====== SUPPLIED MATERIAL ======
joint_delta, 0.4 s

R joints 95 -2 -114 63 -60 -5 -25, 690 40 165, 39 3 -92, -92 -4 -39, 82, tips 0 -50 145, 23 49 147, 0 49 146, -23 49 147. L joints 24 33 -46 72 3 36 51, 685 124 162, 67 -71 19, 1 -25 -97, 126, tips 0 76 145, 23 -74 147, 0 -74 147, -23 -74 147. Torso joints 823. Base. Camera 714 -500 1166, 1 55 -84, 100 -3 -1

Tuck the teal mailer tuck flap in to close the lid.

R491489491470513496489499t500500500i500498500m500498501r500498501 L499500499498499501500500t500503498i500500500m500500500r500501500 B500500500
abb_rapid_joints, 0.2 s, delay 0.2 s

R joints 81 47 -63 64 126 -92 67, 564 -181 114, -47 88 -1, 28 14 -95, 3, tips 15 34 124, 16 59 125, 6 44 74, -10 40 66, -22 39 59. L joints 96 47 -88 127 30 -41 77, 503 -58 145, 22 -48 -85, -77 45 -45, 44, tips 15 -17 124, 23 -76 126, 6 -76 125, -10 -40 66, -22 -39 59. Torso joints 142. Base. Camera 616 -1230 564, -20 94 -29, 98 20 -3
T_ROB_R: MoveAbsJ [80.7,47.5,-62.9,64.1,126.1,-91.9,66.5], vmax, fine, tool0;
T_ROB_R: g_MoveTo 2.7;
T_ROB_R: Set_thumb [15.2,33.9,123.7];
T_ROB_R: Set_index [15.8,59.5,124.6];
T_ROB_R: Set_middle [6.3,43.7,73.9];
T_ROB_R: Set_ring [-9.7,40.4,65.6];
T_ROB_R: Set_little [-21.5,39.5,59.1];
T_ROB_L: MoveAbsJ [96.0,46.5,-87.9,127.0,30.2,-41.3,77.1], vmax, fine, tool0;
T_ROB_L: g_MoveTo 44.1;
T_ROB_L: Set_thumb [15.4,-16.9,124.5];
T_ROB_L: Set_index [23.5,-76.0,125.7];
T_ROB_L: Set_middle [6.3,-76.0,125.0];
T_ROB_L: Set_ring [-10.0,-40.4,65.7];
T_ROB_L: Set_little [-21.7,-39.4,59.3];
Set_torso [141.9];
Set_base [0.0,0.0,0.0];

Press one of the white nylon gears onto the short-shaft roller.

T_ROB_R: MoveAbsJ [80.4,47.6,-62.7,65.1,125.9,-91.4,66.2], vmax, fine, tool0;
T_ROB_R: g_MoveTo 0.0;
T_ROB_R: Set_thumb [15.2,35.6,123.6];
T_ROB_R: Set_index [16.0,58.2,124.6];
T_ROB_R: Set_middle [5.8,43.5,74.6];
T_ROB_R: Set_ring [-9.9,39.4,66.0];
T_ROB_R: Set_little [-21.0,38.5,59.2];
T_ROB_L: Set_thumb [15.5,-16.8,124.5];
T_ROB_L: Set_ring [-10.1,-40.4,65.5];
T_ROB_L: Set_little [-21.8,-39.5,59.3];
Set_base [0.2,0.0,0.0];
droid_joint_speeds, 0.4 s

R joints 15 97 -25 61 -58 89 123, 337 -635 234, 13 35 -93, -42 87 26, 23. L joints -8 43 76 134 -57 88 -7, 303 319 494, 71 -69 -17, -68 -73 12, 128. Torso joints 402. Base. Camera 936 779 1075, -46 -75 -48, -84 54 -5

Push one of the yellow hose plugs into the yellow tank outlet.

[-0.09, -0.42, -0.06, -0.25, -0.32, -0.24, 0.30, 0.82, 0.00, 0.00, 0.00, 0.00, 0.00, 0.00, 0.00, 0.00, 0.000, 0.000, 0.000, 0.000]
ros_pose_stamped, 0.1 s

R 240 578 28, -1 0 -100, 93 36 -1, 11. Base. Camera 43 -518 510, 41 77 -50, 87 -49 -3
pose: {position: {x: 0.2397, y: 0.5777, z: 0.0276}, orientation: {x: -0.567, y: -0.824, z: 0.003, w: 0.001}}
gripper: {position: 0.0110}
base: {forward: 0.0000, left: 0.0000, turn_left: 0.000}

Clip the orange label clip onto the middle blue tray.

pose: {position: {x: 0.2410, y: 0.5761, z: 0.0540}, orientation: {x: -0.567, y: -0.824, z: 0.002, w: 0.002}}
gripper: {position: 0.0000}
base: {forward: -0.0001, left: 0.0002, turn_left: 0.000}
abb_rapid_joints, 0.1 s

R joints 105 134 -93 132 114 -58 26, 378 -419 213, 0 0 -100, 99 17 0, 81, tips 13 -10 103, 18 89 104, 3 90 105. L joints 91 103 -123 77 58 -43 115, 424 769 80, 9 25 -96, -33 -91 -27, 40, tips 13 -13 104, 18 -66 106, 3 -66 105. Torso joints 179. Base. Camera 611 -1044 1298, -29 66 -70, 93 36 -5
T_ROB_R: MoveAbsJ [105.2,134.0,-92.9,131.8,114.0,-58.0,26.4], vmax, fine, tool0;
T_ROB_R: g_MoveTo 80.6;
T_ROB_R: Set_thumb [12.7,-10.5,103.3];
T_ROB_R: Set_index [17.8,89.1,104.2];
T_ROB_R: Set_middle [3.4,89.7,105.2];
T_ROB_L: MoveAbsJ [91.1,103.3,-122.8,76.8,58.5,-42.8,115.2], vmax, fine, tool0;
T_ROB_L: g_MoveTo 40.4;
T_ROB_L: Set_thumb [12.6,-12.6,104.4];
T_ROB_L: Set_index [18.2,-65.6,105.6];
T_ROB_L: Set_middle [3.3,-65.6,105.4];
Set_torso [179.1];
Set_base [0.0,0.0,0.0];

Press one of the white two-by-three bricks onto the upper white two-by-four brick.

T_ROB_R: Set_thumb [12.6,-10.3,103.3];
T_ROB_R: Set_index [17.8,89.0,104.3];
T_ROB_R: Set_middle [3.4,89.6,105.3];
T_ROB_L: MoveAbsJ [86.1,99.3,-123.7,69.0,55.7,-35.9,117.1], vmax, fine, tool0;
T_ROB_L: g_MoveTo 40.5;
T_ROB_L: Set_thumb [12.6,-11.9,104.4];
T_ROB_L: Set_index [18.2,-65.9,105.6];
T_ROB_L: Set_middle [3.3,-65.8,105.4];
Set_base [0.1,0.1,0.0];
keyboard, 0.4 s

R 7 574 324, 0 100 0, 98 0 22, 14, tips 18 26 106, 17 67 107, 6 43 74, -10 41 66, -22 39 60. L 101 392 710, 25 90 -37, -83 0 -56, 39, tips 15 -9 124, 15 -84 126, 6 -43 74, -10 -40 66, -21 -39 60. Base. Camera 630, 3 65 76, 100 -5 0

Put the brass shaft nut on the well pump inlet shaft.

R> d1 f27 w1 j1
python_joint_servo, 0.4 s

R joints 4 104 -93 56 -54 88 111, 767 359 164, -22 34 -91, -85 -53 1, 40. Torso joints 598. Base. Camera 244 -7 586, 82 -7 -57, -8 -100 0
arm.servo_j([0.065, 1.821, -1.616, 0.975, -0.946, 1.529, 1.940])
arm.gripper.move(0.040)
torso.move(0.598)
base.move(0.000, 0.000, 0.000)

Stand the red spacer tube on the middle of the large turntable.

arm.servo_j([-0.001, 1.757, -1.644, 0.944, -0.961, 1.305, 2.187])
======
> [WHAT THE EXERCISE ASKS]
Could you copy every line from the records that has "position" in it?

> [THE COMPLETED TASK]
pose: {position: {x: 0.2397, y: 0.5777, z: 0.0276}, orientation: {x: -0.567, y: -0.824, z: 0.003, w: 0.001}}
gripper: {position: 0.0110}
pose: {position: {x: 0.2410, y: 0.5761, z: 0.0540}, orientation: {x: -0.567, y: -0.824, z: 0.002, w: 0.002}}
gripper: {position: 0.0000}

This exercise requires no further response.